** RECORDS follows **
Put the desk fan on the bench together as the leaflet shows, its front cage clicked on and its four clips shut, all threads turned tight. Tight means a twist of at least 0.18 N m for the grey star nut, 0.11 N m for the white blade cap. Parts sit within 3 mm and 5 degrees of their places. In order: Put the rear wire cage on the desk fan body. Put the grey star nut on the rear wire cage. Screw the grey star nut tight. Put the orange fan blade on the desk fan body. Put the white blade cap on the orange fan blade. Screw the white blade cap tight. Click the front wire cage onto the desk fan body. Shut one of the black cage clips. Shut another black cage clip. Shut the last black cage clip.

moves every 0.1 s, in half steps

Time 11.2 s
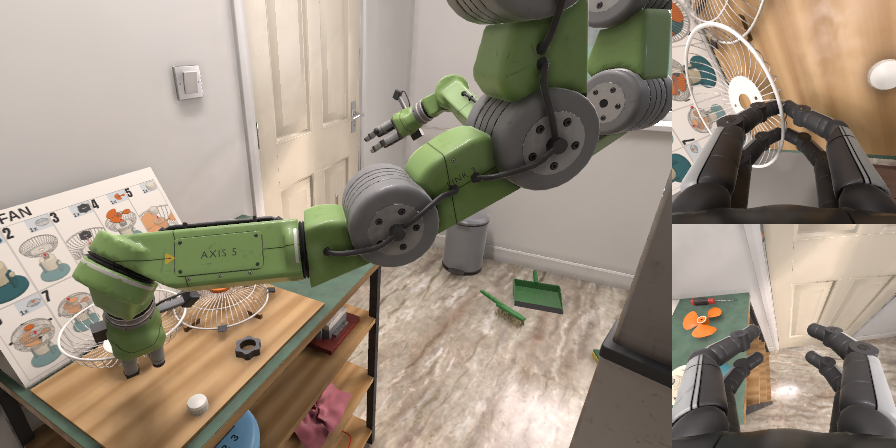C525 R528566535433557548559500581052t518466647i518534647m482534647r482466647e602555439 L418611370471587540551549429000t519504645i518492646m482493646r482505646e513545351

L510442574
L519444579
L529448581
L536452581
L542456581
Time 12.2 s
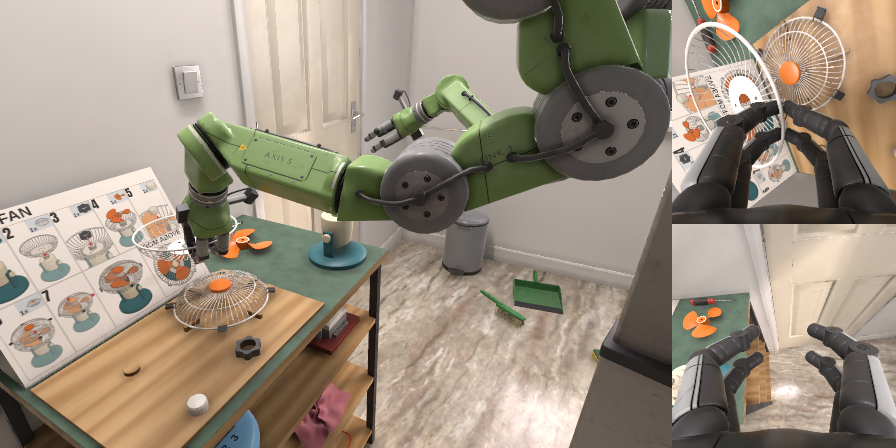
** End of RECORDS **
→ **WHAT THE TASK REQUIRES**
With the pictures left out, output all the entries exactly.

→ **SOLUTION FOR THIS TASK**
Put the desk fan on the bench together as the leaflet shows, its front cage clicked on and its four clips shut, all threads turned tight. Tight means a twist of at least 0.18 N m for the grey star nut, 0.11 N m for the white blade cap. Parts sit within 3 mm and 5 degrees of their places. In order: Put the rear wire cage on the desk fan body. Put the grey star nut on the rear wire cage. Screw the grey star nut tight. Put the orange fan blade on the desk fan body. Put the white blade cap on the orange fan blade. Screw the white blade cap tight. Click the front wire cage onto the desk fan body. Shut one of the black cage clips. Shut another black cage clip. Shut the last black cage clip.

moves every 0.1 s, in half steps

Time 11.2 s
C525 R528566535433557548559500581052t518466647i518534647m482534647r482466647e602555439 L418611370471587540551549429000t519504645i518492646m482493646r482505646e513545351

L510442574
L519444579
L529448581
L536452581
L542456581
Time 12.2 s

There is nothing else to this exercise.